The LIMIT keyword seem to be lost somewhere.
While passing the LIMIT
would work in this specific case, it will not in the general case.
In general, optimizations are definitely possible for this. Alternative federation algorithms (such as FedX) already exist, but require some significant implementation effort. We may implement this in the upcoming major update of Comunica (v3), but this might not be something for the very near future.

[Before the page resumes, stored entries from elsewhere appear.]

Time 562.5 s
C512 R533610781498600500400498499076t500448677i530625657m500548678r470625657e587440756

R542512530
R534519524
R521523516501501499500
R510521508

FYI, we're working on Comunica v3, which will focus on improving performance of federated querying across SPARQL endpoints. This should resolve this issue when completed.
Great, thanks for the update!
Comunica v3.x has been released, which may solve this issue. I'm closing this issue, but feel free to re-open in case the problem would still occur, in which case we can look at it more closely.